Le practice hocha la tête.
— Oui c’est tout à fait exact. Nous avons reçu des cas de graves troubles intestinaux. Ce sont des soldats du Comte palatin qui sont concernés. Nous devons rester vigilants, que nous ne soyons pas face à une épidémie. C’est pour cela que j’ai pris des mesures drastiques. Tous ces malades sont isolés dans un bâtiment à part que nous avons aménagé à la hâte. Pour le moment ce ne sont que quelques cas, mais je connais ce genre de situation et ce doit être surveillé de près.
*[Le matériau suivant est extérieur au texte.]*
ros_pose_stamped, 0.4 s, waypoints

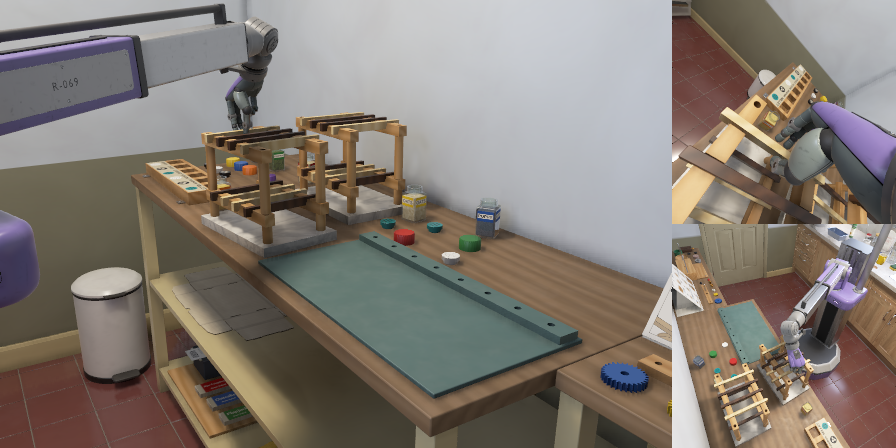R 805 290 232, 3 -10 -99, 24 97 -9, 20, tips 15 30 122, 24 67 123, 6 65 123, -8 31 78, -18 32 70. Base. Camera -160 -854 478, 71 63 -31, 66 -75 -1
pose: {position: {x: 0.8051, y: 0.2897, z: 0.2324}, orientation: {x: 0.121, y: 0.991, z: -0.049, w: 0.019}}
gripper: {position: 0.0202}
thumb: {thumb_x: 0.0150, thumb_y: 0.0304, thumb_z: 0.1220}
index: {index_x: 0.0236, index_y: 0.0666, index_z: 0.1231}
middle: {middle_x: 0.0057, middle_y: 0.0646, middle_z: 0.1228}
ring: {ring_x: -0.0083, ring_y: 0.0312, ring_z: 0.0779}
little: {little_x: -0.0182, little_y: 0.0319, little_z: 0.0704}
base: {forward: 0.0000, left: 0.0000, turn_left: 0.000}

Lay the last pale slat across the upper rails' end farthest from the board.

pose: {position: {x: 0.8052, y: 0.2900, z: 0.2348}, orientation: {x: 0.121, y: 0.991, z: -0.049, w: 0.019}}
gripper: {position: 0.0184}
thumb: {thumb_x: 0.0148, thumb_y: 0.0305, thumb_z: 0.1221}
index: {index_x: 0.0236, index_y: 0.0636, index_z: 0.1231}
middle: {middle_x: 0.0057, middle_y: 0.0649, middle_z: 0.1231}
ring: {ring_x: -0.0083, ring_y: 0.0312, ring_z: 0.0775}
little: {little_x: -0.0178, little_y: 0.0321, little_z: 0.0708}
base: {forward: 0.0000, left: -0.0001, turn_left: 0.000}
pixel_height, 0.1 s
— Je n’ai aucun doute sur votre efficacité, Maître.
Hugues se tourna vers l’assemblée.
— Bien. Je vais clore ce conseil. Mais avant cela, je souhaite remercier l’Église pour ses efforts.
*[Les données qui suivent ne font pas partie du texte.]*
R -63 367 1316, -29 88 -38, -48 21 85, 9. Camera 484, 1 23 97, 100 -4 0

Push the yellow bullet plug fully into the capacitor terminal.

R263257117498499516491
Tous les regards se tournèrent vers le prélat Odon de Villars, jusqu’ici resté silencieux, au grand soulagement de Hugues.
— Je salue, Monseigneur, le soutien du clergé dans l’accueil des réfugiés.
Le prélat inclina la tête avec componction.
— La charité chrétienne, mon fils. C’est notre devoir.
Hugues se redressa, évitant de prolonger l’échange. Il craignait que le prélat ne saisisse l’occasion pour relancer ses sempiternelles revendications. Il se leva, posant les mains sur la table.
— Ce sera tout. Je vous remercie. Que chacun retourne à sa tâche.
La séance était levée. Mais les préoccupations, elles, restaient bien présentes.